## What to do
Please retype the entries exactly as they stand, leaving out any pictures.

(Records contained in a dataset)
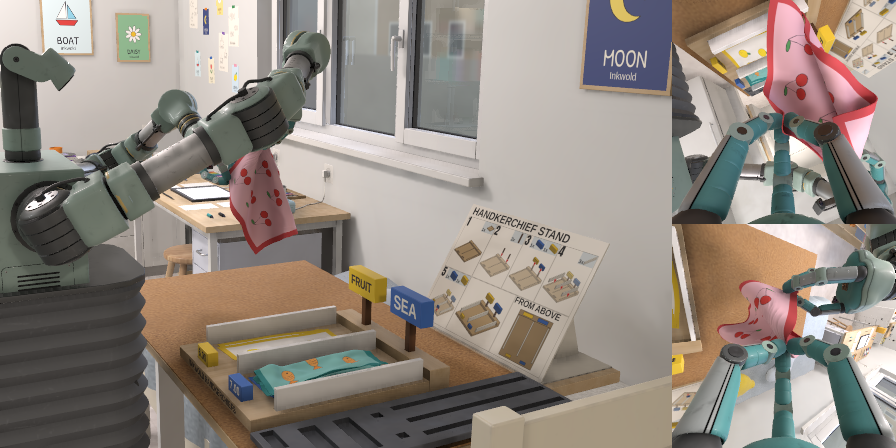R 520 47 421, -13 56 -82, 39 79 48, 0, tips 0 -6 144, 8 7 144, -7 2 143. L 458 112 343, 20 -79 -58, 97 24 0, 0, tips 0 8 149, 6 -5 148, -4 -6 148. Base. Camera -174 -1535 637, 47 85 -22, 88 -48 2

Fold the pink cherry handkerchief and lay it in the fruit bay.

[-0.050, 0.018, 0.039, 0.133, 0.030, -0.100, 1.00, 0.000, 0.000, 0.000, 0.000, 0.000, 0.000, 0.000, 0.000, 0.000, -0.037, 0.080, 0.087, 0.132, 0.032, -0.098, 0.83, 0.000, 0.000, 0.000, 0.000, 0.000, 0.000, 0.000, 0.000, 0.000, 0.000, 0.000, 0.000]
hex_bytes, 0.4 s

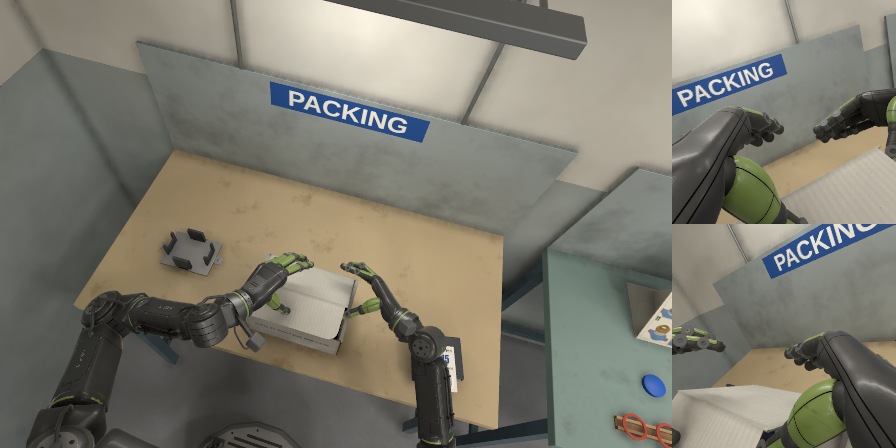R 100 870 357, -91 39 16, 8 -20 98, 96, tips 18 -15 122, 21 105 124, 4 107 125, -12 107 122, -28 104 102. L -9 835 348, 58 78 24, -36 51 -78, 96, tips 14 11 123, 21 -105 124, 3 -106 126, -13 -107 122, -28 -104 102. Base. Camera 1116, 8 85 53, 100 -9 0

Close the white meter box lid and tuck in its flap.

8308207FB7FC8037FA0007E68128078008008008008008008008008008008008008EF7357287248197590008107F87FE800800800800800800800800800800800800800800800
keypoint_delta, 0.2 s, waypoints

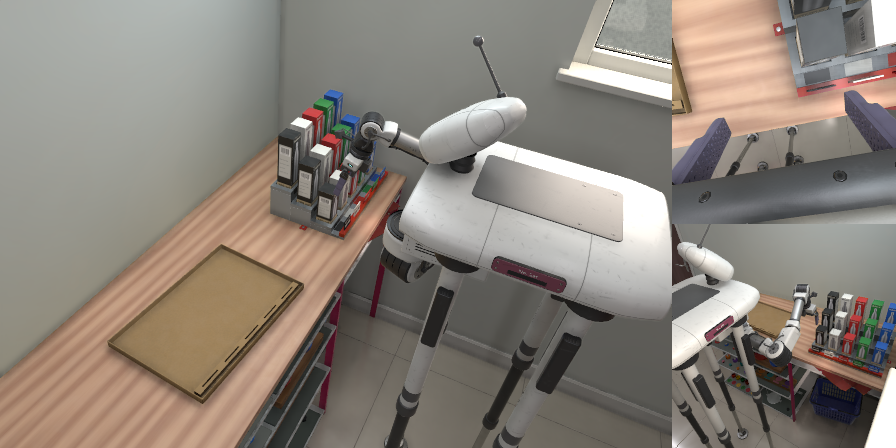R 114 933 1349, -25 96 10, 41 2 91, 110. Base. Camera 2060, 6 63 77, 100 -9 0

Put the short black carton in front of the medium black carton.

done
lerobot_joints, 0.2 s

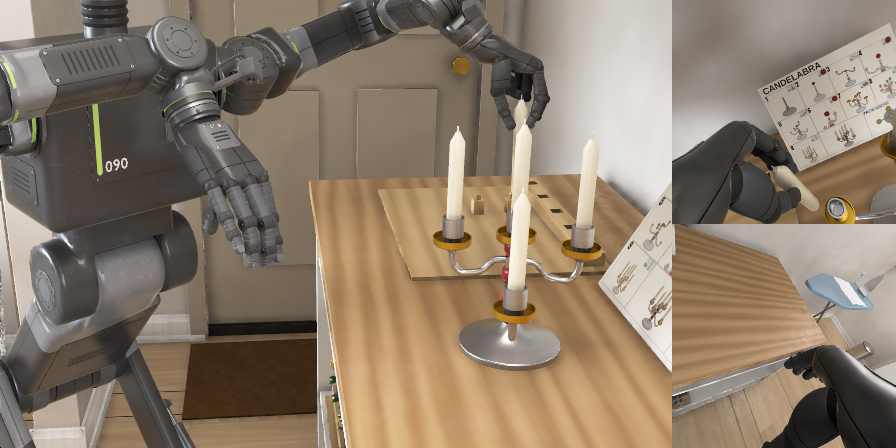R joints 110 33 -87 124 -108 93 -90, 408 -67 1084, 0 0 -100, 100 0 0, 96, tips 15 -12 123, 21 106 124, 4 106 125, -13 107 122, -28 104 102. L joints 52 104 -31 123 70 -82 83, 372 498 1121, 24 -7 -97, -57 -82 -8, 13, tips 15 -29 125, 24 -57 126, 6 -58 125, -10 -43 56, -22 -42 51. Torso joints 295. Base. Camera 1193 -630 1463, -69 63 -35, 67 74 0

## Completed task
R 520 47 421, -13 56 -82, 39 79 48, 0, tips 0 -6 144, 8 7 144, -7 2 143. L 458 112 343, 20 -79 -58, 97 24 0, 0, tips 0 8 149, 6 -5 148, -4 -6 148. Base. Camera -174 -1535 637, 47 85 -22, 88 -48 2

Fold the pink cherry handkerchief and lay it in the fruit bay.

[-0.050, 0.018, 0.039, 0.133, 0.030, -0.100, 1.00, 0.000, 0.000, 0.000, 0.000, 0.000, 0.000, 0.000, 0.000, 0.000, -0.037, 0.080, 0.087, 0.132, 0.032, -0.098, 0.83, 0.000, 0.000, 0.000, 0.000, 0.000, 0.000, 0.000, 0.000, 0.000, 0.000, 0.000, 0.000]
hex_bytes, 0.4 s

R 100 870 357, -91 39 16, 8 -20 98, 96, tips 18 -15 122, 21 105 124, 4 107 125, -12 107 122, -28 104 102. L -9 835 348, 58 78 24, -36 51 -78, 96, tips 14 11 123, 21 -105 124, 3 -106 126, -13 -107 122, -28 -104 102. Base. Camera 1116, 8 85 53, 100 -9 0

Close the white meter box lid and tuck in its flap.

8308207FB7FC8037FA0007E68128078008008008008008008008008008008008008EF7357287248197590008107F87FE800800800800800800800800800800800800800800800
keypoint_delta, 0.2 s, waypoints

R 114 933 1349, -25 96 10, 41 2 91, 110. Base. Camera 2060, 6 63 77, 100 -9 0

Put the short black carton in front of the medium black carton.

done
lerobot_joints, 0.2 s

R joints 110 33 -87 124 -108 93 -90, 408 -67 1084, 0 0 -100, 100 0 0, 96, tips 15 -12 123, 21 106 124, 4 106 125, -13 107 122, -28 104 102. L joints 52 104 -31 123 70 -82 83, 372 498 1121, 24 -7 -97, -57 -82 -8, 13, tips 15 -29 125, 24 -57 126, 6 -58 125, -10 -43 56, -22 -42 51. Torso joints 295. Base. Camera 1193 -630 1463, -69 63 -35, 67 74 0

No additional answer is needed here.